Lohbrügge. Der Vorwurf wiegt schwer: Waldemar Kluch, Geschäftsführer des DIMA-Sportcenter in Lohbrügge, soll Russen illegal nach Deutschland eingeschleust haben. In 41 Fällen ist der 50-jährige Brunsbeker verdächtig, Visa-Unterlagen verfälscht zu haben.

Jetzt lässt Kluch, der sich in Dubai aufhält, über seinen Anwalt Olaf R. Dahlmann erklären: "Alle Vorwürfe sind absolut haltlos." Demnach hätte Kluch nur in fünf oder sechs Fällen Einladungsschreiben an die Botschaft in Moskau übersandt. Mit den restlichen gefälschten Visa-Unterlagen will Kluch nichts zu tun haben.

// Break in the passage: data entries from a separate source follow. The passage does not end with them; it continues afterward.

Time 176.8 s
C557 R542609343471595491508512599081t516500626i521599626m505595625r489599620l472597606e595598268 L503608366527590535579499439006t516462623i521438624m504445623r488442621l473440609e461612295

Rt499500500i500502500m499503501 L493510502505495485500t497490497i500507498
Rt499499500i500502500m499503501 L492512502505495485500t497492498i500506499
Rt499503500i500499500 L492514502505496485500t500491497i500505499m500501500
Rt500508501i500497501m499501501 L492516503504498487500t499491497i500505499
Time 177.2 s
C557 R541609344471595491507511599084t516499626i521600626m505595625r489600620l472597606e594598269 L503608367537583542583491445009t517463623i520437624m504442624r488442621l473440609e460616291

Laut Dahlmann hätten Dritte die Briefköpfe der "Sport Promotion GmbH", deren Geschäftsführer Kluch ist und über die die Einladungen liefen, gefälscht.

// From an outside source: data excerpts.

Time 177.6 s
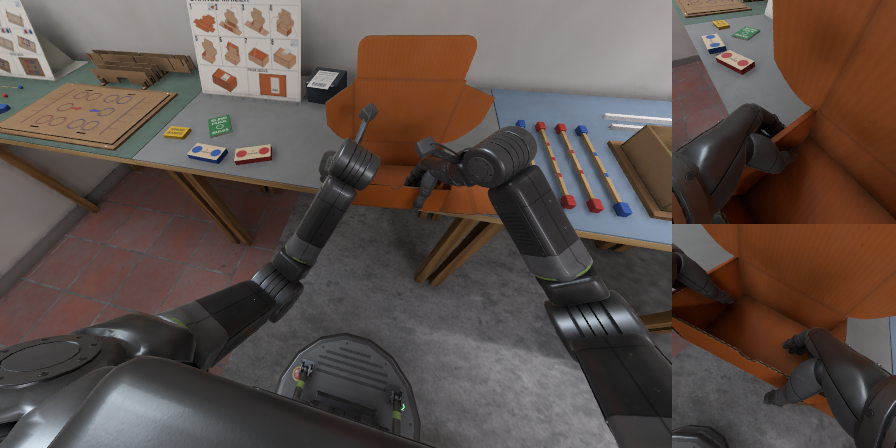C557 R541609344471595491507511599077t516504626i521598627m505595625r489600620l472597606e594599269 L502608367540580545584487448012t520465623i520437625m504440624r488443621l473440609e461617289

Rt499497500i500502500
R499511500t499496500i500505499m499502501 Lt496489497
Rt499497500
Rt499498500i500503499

Auf einer Liste tauchen Namen von Fußballern wie Alexey Kozlov auf, der in der Saison 2004/05 für Bergedorf 85 in der Oberliga gespielt hat. Neben dem ehemaligen "Elstern"-Kicker sind auch Spieler von Atlantik 97 aufgeführt wie Denis Urdin und Andrey Grushin. Und hier kommt der Name Juri Sawitschew ins Spiel.

Der frühere Profi des FC St. Pauli und achtfache Nationalspieler der UDSSR steht dem Bezirksligisten beratend zur Seite, gibt taktische Tipps. Über seine Kontakte zum FC St. Pauli hat er dem 20-jährigen Grushin, der russischer U 18- und U 19-Auswahlkeeper war, ein Probetraining bei den Kiezkickern vermittelt. Sawitschew, der in Norderstedt wohnt und arbeitslos ist, wird nun von der Staatsanwaltschaft Beihilfe vorgeworfen. Er soll an der Einschleusung des talentierten Torhüters beteiligt gewesen sein. "Damit habe ich nichts zu tun. Ich war selbst völlig überrascht", sagte Sawitschew, dessen Wohnung am Dienstag zeitgleich zum DIMA, Kluchs Privathaus in Brunsbek und dessen Büro seiner Spielhallen-Kette "Ritzio North Germany" an der Osterrade in Lohbrügge durchsucht wurde.

Bei der Ausreise von Grushin, der in der Hinrunde für Atlantik zwischen den Pfosten stand und mittlerweile wieder in seiner Heimat ist, soll es Probleme gegeben haben. Sawitschew erklärt hierzu: "Das Visum war in Ordnung. Nur sein Name stand nicht im Computer. Der Fehler liegt bei der deutschen Botschaft in Moskau."